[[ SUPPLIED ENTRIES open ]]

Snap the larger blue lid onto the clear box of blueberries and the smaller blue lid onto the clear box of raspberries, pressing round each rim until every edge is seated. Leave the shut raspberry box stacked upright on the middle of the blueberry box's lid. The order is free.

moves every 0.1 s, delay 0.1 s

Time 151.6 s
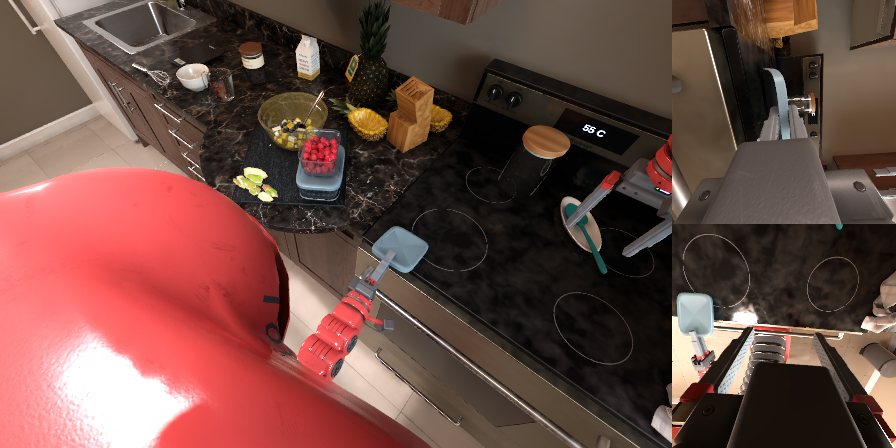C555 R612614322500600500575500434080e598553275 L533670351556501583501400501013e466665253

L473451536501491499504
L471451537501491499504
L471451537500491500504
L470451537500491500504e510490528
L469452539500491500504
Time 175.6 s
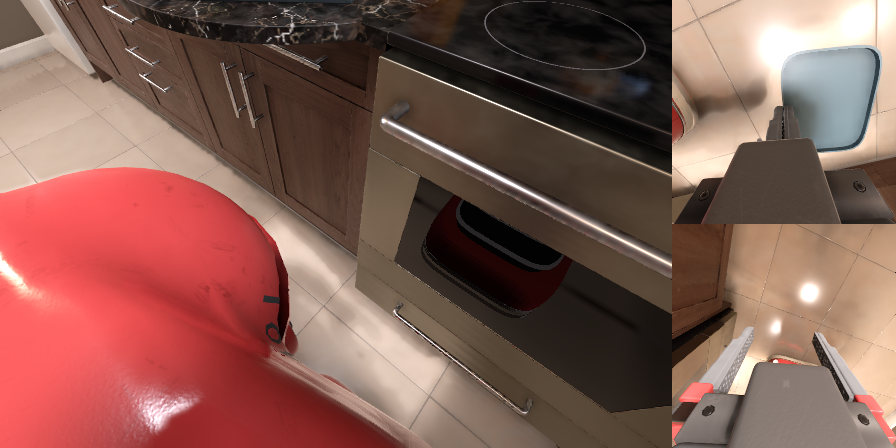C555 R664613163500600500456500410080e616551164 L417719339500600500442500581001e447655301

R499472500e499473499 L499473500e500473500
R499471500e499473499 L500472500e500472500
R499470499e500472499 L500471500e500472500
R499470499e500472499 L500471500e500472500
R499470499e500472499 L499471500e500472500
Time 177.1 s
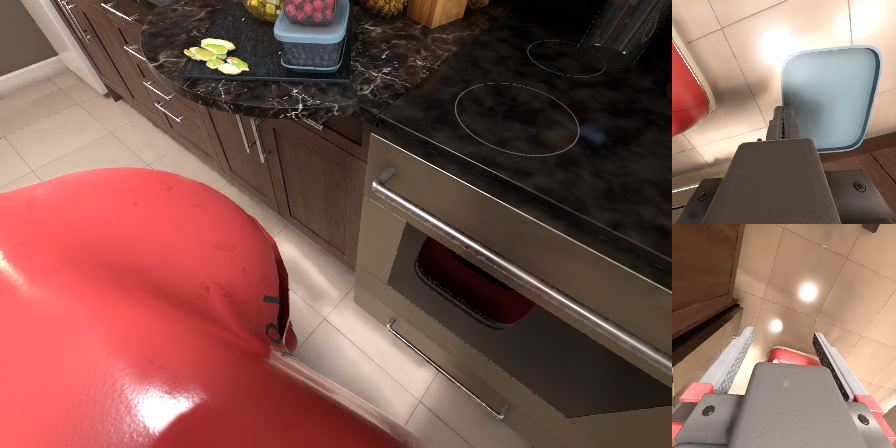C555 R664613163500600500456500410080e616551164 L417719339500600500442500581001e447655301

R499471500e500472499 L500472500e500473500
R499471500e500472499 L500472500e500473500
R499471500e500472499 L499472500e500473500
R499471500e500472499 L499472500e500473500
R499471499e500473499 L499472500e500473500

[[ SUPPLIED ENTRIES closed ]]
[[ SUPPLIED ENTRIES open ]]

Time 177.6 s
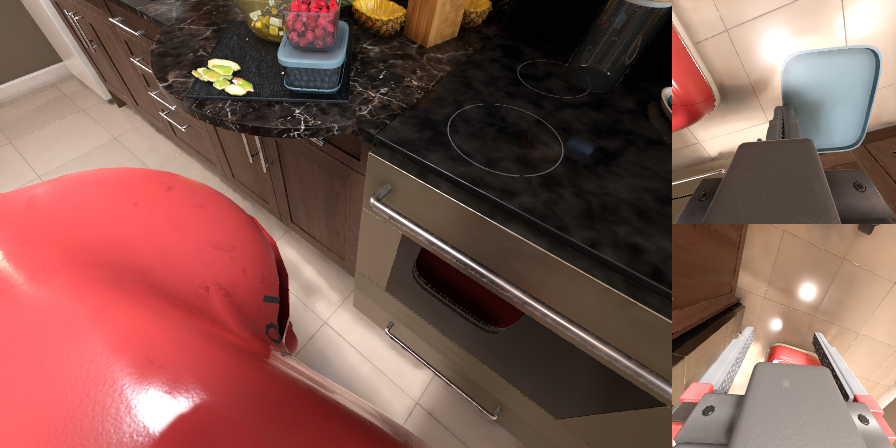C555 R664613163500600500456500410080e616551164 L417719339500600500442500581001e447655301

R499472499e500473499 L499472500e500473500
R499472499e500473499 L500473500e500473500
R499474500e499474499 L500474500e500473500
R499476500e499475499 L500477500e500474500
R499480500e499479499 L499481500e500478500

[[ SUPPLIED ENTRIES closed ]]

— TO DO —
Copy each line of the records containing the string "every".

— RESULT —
Snap the larger blue lid onto the clear box of blueberries and the smaller blue lid onto the clear box of raspberries, pressing round each rim until every edge is seated. Leave the shut raspberry box stacked upright on the middle of the blueberry box's lid. The order is free.
moves every 0.1 s, delay 0.1 s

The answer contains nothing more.